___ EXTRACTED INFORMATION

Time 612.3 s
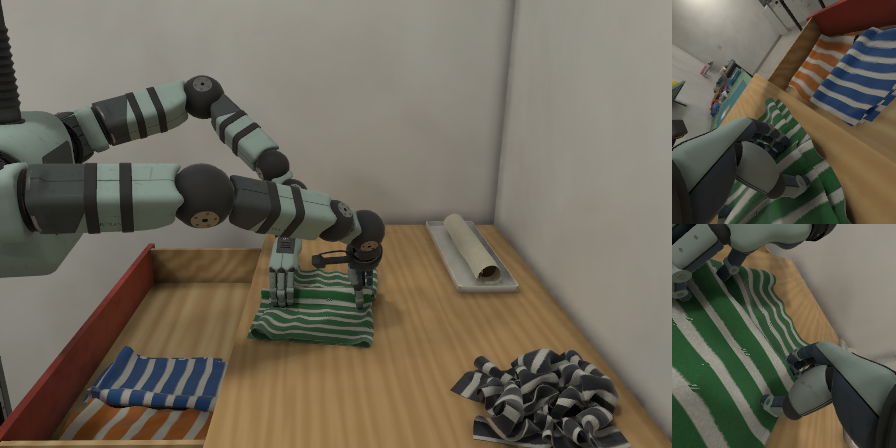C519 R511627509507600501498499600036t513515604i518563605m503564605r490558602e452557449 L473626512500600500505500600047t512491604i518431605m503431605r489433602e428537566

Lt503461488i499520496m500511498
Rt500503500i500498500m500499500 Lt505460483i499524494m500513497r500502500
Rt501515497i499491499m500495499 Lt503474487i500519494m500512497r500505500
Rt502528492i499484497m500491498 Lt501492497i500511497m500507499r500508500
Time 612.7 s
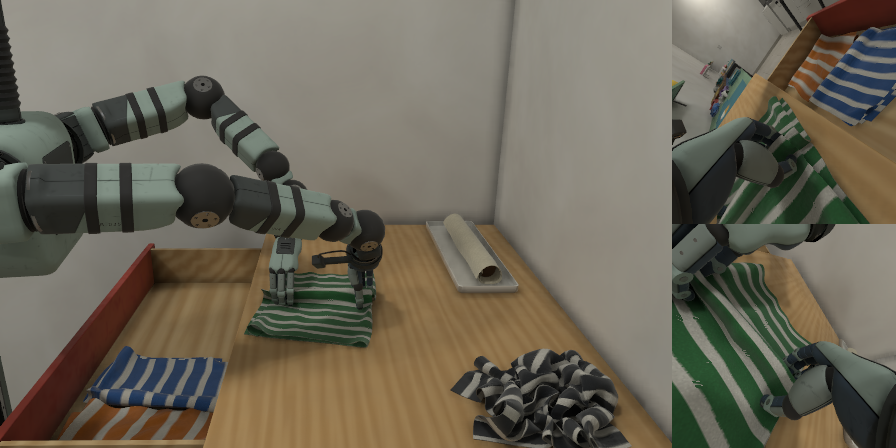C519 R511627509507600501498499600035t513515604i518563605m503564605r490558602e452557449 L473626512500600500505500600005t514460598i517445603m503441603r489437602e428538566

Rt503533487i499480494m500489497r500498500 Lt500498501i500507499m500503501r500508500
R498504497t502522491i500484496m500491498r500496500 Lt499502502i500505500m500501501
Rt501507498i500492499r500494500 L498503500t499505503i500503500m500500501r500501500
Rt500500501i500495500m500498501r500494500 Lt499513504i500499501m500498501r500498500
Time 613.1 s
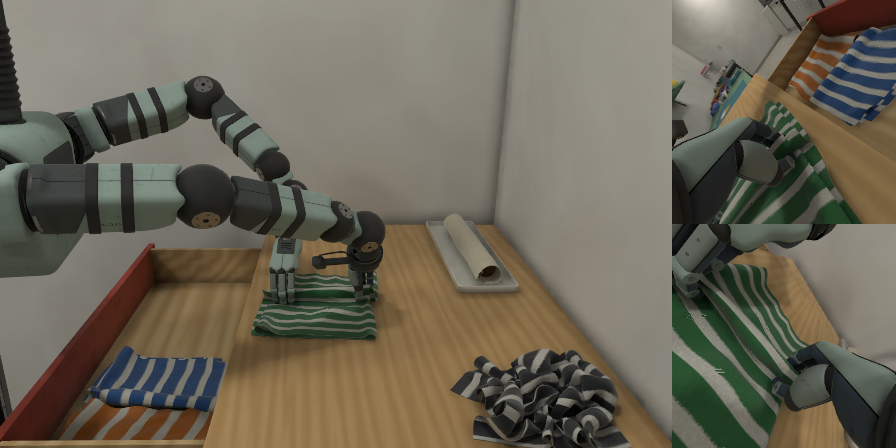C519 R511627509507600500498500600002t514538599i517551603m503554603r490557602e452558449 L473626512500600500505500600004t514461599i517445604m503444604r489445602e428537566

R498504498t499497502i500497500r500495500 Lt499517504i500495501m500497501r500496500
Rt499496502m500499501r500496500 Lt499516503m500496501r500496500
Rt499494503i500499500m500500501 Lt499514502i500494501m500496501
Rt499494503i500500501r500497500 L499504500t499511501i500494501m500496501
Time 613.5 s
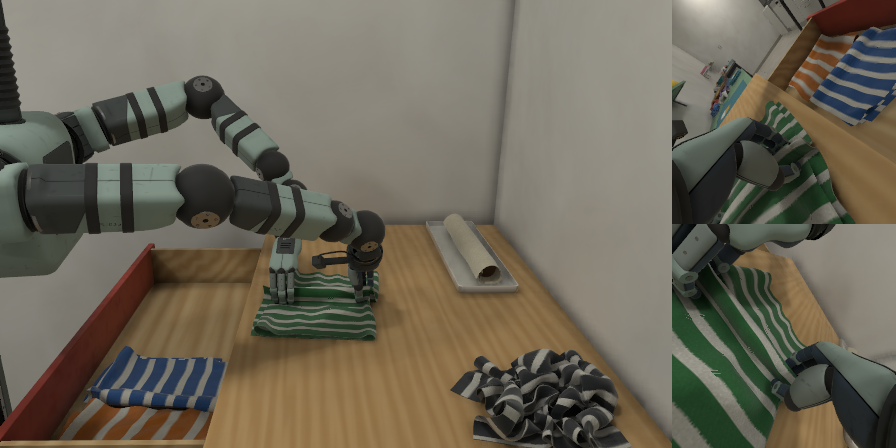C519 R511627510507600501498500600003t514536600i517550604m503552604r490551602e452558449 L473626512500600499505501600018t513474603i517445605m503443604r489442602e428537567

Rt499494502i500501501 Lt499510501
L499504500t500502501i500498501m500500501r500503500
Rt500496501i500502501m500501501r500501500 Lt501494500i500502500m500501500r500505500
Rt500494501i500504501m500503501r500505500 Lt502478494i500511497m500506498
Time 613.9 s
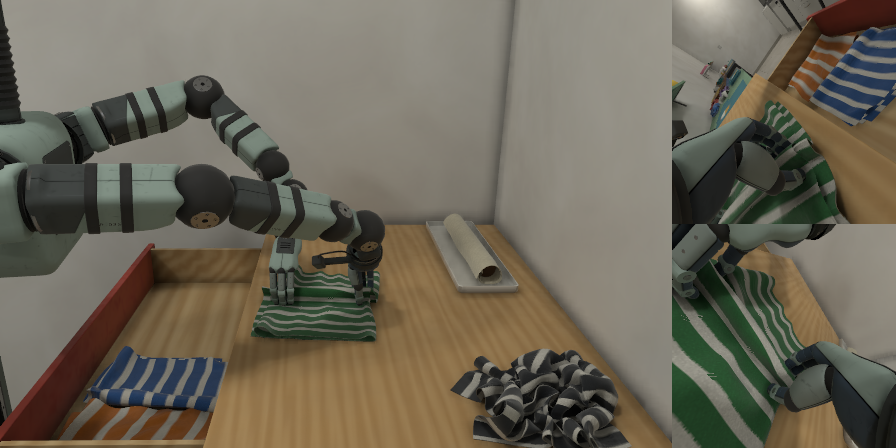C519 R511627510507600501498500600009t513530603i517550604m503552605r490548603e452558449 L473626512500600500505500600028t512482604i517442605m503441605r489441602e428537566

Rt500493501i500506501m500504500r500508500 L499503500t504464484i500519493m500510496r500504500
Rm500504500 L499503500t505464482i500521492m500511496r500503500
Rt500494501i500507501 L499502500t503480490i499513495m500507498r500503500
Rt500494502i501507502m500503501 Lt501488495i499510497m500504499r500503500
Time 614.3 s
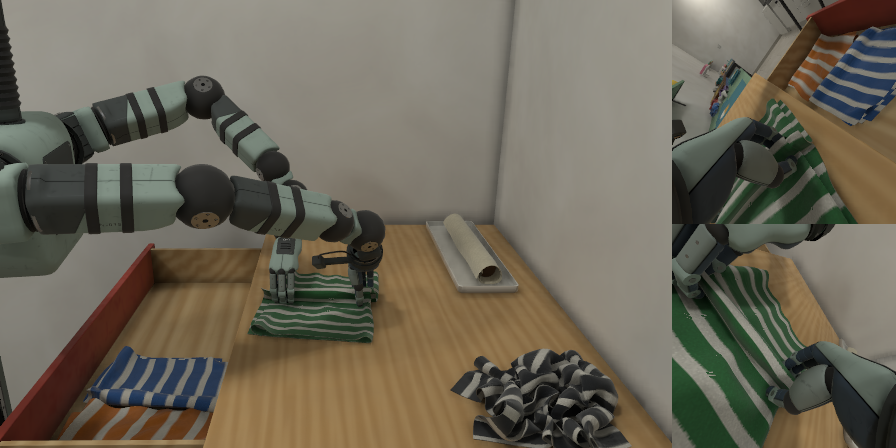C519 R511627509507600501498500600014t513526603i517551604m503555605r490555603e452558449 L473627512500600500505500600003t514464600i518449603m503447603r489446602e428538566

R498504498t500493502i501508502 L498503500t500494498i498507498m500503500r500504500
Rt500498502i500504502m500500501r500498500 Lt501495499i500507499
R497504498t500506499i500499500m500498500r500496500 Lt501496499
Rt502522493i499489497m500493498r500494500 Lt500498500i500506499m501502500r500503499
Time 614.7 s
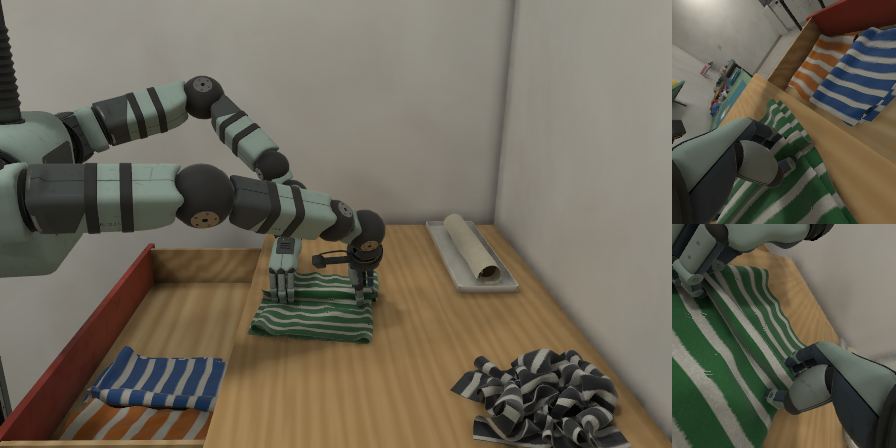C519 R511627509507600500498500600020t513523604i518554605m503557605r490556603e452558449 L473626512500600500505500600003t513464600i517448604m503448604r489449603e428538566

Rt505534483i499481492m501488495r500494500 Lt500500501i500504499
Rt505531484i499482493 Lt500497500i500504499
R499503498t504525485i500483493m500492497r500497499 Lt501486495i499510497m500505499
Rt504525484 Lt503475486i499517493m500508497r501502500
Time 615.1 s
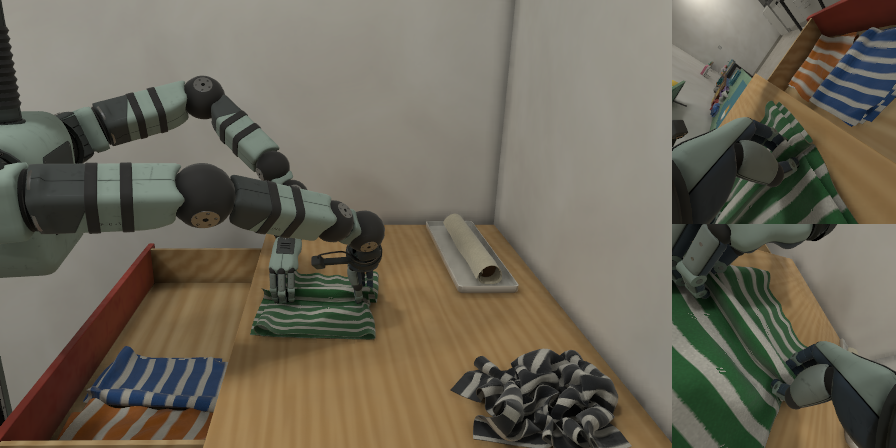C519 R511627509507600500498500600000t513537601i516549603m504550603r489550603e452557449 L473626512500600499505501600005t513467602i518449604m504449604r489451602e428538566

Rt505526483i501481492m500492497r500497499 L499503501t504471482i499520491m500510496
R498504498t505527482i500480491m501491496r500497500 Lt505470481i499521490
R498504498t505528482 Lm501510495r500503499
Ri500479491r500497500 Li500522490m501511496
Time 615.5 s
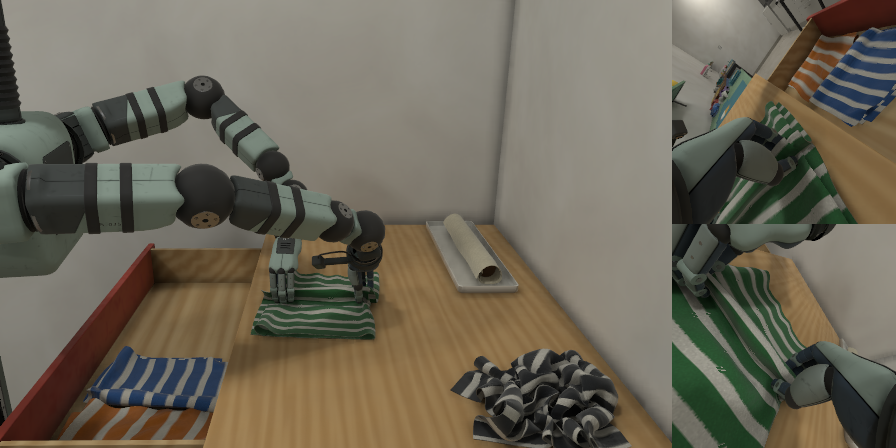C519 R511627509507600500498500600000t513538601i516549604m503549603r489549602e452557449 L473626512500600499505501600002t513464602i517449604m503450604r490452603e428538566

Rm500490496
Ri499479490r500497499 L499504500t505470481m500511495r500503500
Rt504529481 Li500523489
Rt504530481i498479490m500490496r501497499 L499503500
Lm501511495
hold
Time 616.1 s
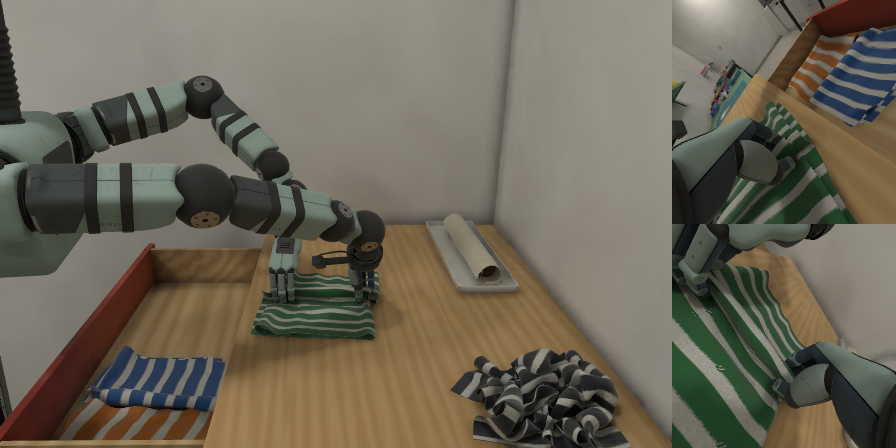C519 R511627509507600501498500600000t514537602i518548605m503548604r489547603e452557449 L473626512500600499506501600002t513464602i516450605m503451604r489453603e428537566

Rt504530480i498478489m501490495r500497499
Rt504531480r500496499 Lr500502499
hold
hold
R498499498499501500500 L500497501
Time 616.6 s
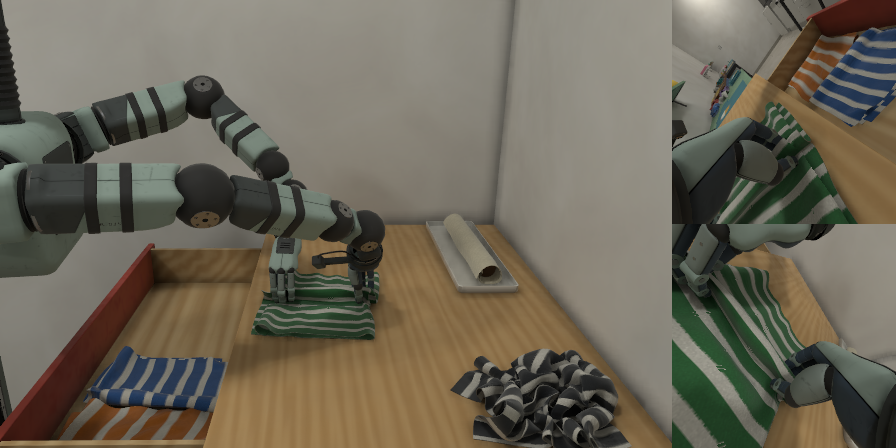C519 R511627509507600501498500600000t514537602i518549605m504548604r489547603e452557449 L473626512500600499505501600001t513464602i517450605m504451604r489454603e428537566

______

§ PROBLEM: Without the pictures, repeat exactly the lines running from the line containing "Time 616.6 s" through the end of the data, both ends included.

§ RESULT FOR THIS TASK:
Time 616.6 s
C519 R511627509507600501498500600000t514537602i518549605m504548604r489547603e452557449 L473626512500600499505501600001t513464602i517450605m504451604r489454603e428537566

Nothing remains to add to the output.